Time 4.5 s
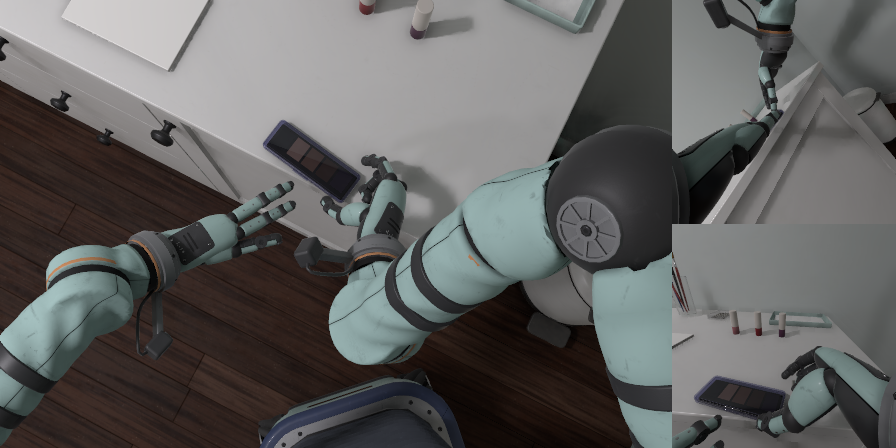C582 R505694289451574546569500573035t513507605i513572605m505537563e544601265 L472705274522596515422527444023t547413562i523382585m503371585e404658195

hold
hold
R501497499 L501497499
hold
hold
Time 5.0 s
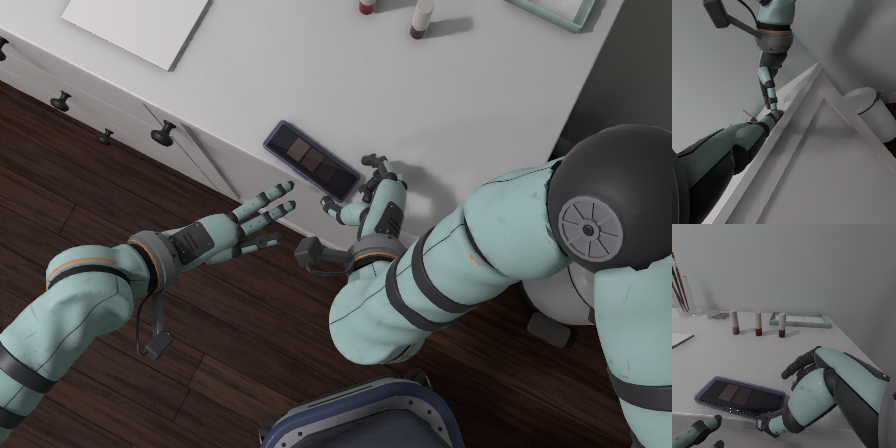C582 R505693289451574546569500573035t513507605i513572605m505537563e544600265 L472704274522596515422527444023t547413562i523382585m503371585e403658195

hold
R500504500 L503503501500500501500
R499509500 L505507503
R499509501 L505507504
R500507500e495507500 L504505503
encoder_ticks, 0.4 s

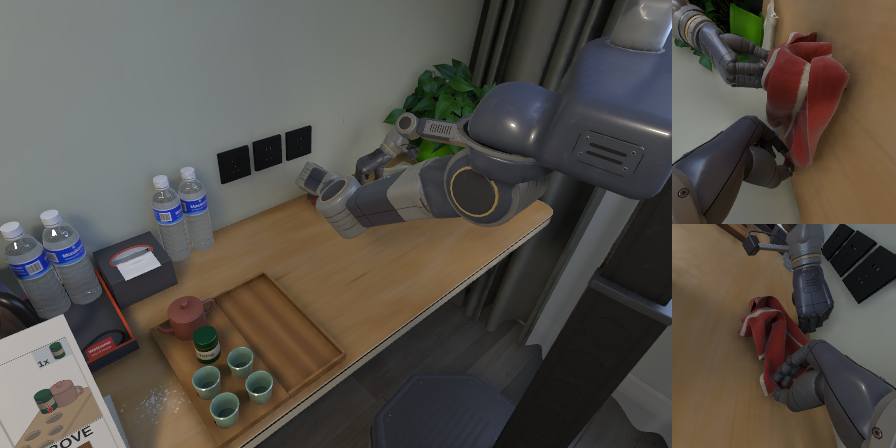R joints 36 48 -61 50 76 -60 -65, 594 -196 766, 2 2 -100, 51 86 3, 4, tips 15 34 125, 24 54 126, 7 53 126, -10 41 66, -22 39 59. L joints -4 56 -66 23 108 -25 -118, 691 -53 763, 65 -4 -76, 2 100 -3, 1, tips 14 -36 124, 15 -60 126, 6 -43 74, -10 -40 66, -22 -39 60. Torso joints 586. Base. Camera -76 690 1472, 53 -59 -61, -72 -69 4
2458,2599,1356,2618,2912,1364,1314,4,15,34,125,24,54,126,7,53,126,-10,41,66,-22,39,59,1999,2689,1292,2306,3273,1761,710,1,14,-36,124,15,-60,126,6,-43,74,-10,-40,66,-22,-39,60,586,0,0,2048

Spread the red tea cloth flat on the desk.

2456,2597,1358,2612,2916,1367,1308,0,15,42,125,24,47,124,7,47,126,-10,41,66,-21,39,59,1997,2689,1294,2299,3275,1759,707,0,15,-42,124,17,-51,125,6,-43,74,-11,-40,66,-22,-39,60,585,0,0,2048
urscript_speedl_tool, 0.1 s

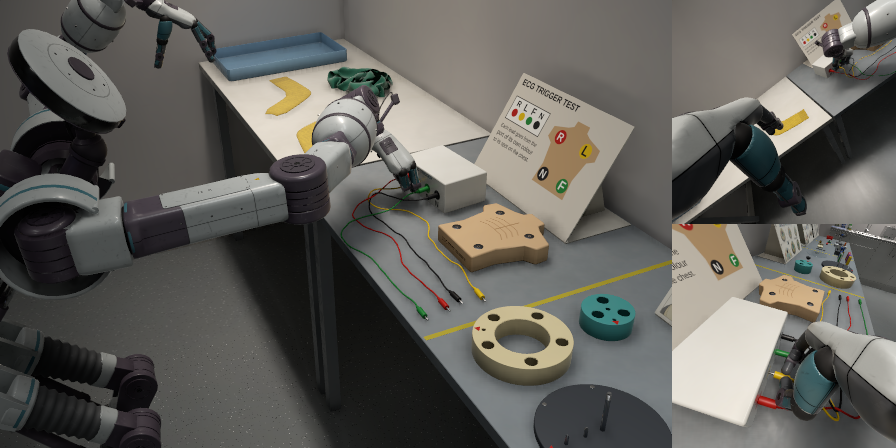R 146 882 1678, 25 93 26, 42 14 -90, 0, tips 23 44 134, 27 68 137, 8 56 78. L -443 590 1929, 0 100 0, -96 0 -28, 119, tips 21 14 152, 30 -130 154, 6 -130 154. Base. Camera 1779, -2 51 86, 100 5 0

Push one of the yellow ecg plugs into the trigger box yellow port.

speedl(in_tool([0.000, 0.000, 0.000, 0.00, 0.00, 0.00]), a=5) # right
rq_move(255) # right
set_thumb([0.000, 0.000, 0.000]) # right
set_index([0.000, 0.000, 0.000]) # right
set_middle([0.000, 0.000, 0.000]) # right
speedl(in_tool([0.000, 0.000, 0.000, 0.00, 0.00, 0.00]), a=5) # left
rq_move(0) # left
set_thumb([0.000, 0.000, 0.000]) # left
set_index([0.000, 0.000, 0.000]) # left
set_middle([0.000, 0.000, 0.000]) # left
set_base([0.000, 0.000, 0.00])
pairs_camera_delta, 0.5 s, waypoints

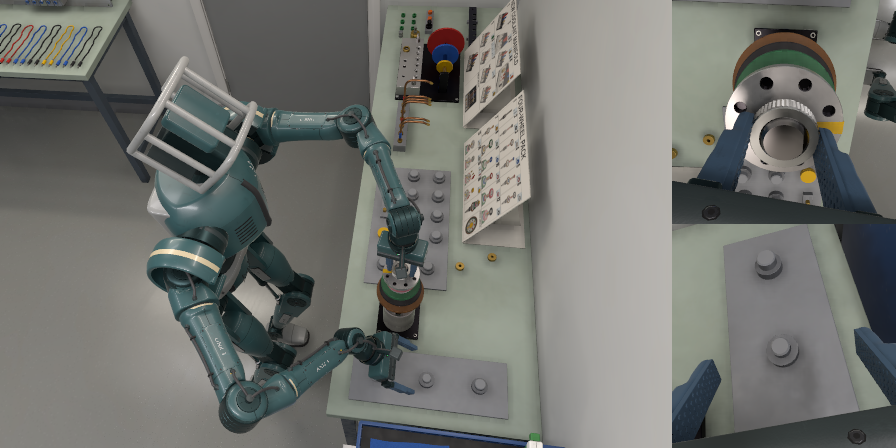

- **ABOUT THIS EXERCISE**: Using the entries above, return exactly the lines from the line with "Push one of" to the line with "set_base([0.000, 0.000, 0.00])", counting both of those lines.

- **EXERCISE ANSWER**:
Push one of the yellow ecg plugs into the trigger box yellow port.

speedl(in_tool([0.000, 0.000, 0.000, 0.00, 0.00, 0.00]), a=5) # right
rq_move(255) # right
set_thumb([0.000, 0.000, 0.000]) # right
set_index([0.000, 0.000, 0.000]) # right
set_middle([0.000, 0.000, 0.000]) # right
speedl(in_tool([0.000, 0.000, 0.000, 0.00, 0.00, 0.00]), a=5) # left
rq_move(0) # left
set_thumb([0.000, 0.000, 0.000]) # left
set_index([0.000, 0.000, 0.000]) # left
set_middle([0.000, 0.000, 0.000]) # left
set_base([0.000, 0.000, 0.00])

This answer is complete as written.